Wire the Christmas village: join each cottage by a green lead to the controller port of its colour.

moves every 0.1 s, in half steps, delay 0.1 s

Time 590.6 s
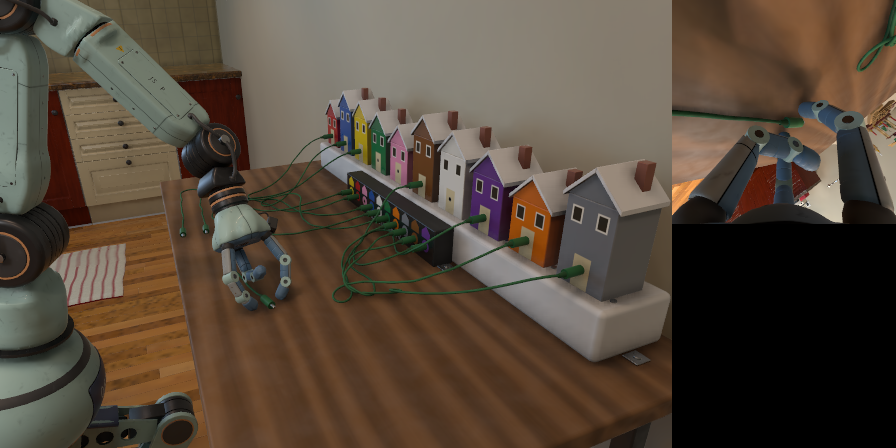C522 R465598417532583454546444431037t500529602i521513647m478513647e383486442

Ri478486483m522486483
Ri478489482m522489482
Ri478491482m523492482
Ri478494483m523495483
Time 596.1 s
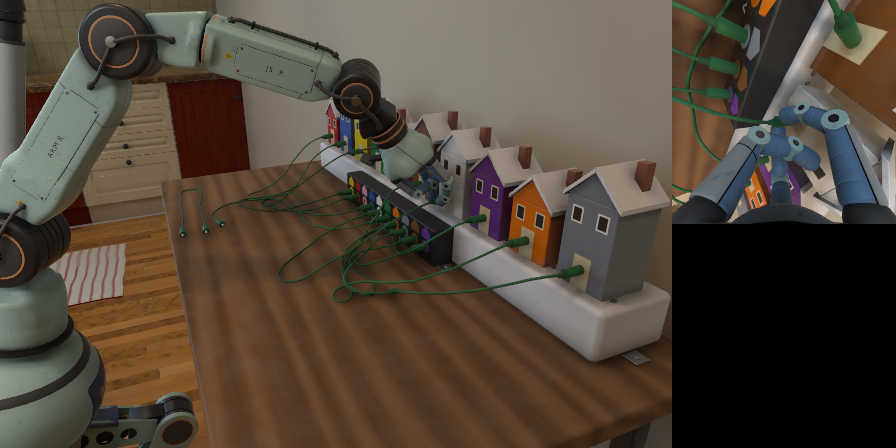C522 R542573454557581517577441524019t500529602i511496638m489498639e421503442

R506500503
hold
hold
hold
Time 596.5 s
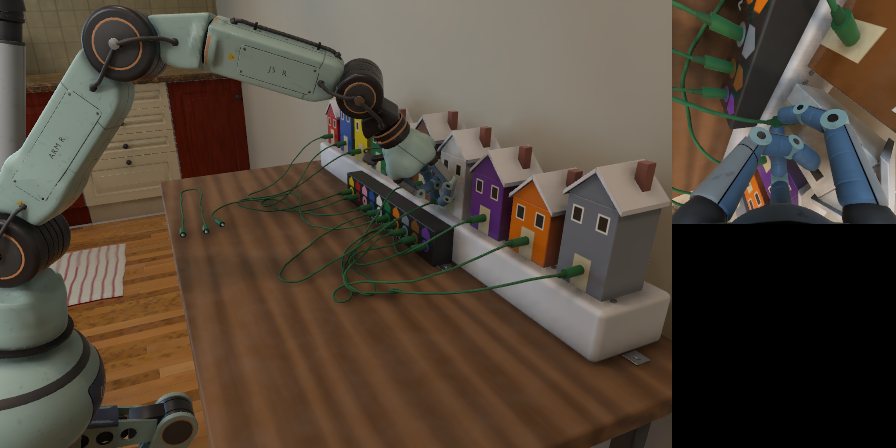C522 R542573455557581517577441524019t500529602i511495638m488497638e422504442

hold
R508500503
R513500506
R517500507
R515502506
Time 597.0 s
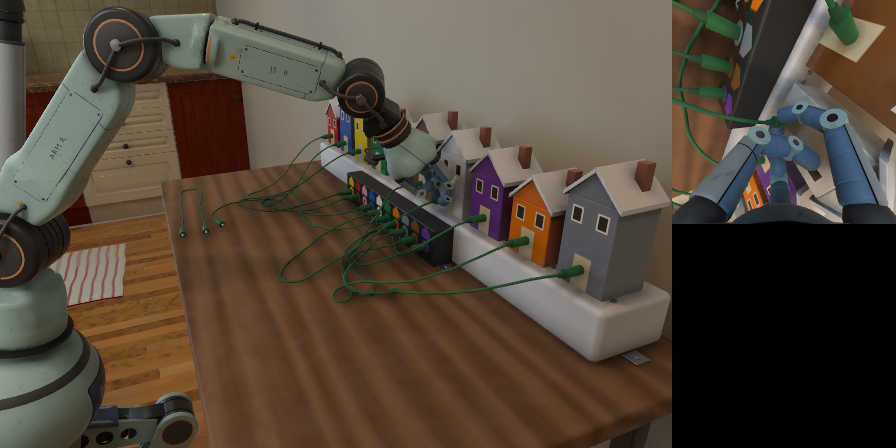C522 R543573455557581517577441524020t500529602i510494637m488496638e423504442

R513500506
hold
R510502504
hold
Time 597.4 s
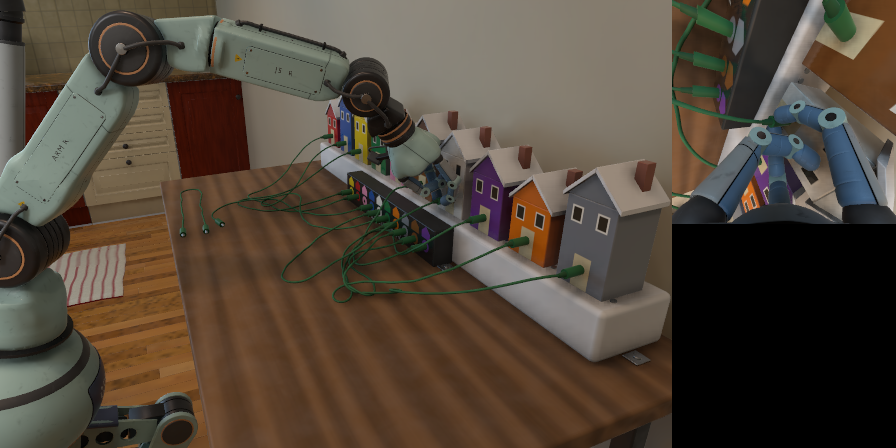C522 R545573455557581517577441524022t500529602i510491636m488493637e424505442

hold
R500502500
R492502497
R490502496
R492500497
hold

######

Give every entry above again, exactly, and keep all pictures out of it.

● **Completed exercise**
Wire the Christmas village: join each cottage by a green lead to the controller port of its colour.

moves every 0.1 s, in half steps, delay 0.1 s

Time 590.6 s
C522 R465598417532583454546444431037t500529602i521513647m478513647e383486442

Ri478486483m522486483
Ri478489482m522489482
Ri478491482m523492482
Ri478494483m523495483
Time 596.1 s
C522 R542573454557581517577441524019t500529602i511496638m489498639e421503442

R506500503
hold
hold
hold
Time 596.5 s
C522 R542573455557581517577441524019t500529602i511495638m488497638e422504442

hold
R508500503
R513500506
R517500507
R515502506
Time 597.0 s
C522 R543573455557581517577441524020t500529602i510494637m488496638e423504442

R513500506
hold
R510502504
hold
Time 597.4 s
C522 R545573455557581517577441524022t500529602i510491636m488493637e424505442

hold
R500502500
R492502497
R490502496
R492500497
hold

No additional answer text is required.